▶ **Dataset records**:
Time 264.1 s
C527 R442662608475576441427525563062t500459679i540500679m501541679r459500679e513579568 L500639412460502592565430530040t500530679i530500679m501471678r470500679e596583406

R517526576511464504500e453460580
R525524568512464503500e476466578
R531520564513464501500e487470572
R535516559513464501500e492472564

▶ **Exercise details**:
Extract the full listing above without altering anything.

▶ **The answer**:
Time 264.1 s
C527 R442662608475576441427525563062t500459679i540500679m501541679r459500679e513579568 L500639412460502592565430530040t500530679i530500679m501471678r470500679e596583406

R517526576511464504500e453460580
R525524568512464503500e476466578
R531520564513464501500e487470572
R535516559513464501500e492472564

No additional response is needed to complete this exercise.